Сквозь стену слева: перед зеркальной дверью шкафа — женщина торопливо расстегивает юнифу. И на секунду, смутно: глаза, губы, две острых розовых завязи. Затем падает штора, во мне мгновенно все вчерашнее, и я не знаю, что «наконец еще одно», и не хочу об этом, не хочу! Я хочу одного: I. Я хочу, чтобы она каждую минуту, всякую минуту, всегда была со мной — только со мной. И то, что я писал вот сейчас о Единогласии, это все не нужно, не то, мне хочется все вычеркнуть, разорвать, выбросить. Потому что я знаю (пусть это кощунство, но это так): праздник только с нею, только тогда, если она будет рядом, плечом к плечу. А без нее завтрашнее солнце будет только кружочком из жести, и небо — выкрашенная синим жесть, и сам я.

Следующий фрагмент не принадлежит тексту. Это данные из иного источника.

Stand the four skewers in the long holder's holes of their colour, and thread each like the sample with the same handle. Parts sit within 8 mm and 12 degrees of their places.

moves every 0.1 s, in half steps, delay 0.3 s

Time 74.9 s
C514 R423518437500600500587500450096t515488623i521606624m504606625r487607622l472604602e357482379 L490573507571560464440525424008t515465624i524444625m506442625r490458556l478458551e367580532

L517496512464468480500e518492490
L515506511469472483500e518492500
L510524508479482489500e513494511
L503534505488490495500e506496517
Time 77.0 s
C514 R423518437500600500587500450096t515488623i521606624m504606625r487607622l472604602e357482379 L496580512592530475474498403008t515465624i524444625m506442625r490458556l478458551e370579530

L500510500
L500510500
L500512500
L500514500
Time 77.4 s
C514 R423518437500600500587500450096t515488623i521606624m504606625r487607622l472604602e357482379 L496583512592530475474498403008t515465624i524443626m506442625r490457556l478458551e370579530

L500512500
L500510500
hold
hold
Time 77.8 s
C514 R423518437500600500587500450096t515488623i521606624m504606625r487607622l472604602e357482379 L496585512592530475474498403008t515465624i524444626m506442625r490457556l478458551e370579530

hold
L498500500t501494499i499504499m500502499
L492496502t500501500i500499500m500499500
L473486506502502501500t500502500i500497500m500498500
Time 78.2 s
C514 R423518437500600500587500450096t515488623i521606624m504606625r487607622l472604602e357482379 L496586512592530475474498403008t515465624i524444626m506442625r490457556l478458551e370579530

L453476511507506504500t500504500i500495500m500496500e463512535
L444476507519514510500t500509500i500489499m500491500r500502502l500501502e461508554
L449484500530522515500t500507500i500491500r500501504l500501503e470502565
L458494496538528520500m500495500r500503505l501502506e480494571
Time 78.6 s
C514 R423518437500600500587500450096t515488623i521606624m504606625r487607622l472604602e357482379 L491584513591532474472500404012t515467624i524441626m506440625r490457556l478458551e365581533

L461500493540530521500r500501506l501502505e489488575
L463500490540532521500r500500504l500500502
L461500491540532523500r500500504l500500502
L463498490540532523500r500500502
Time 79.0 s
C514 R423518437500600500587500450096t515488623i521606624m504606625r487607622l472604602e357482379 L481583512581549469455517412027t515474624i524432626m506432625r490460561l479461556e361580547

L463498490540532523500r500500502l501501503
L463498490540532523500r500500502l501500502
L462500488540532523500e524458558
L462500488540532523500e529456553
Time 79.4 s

Я хватаюсь за телефонную трубку:

— I, это вы?

— Да, я. Как вы поздно!

— Может быть, еще не поздно. Я хочу вас попросить… Я хочу, чтоб вы завтра были со мной. Милая…

«Милая» — я говорю совсем тихо. И почему-то мелькает то, что было сегодня утром на эллинге: в шутку положили под стотонный молот часы — размах, ветром в лицо — и стотонно-нежное, тихое прикосновение к хрупким часам.

Пауза. Мне чудится, я слышу там — в комнате I — чей-то шепот. Потом ее голос:

— Нет, не могу. Ведь вы понимаете: я бы сама… Нет, не могу. Отчего? Завтра увидите.

Ночь. Запись 25-я

Конспект: Сошествие с небес. Величайшая в истории катастрофа. Известное кончилось

Когда перед началом все встали и торжественным медленным пологом заколыхался над головами гимн — сотни труб Музыкального Завода и миллионы человеческих голосов, — я на секунду забыл все: забыл что-то тревожное, что говорила о сегодняшнем празднике I, забыл, кажется, даже о ней самой. Я был сейчас тот самый мальчик, какой некогда в этот день плакал от крошечного, ему одному заметного пятнышка на юнифе. Пусть никто кругом не видит, в каких я черных несмываемых пятнах, но ведь я-то знаю, что мне, преступнику, не место среди этих настежь раскрытых лиц. Ах, встать бы вот сейчас и, захлебываясь, выкричать все о себе. Пусть потом конец — пусть! — но одну секунду почувствовать себя чистым, бессмысленным, как это детски-синее небо.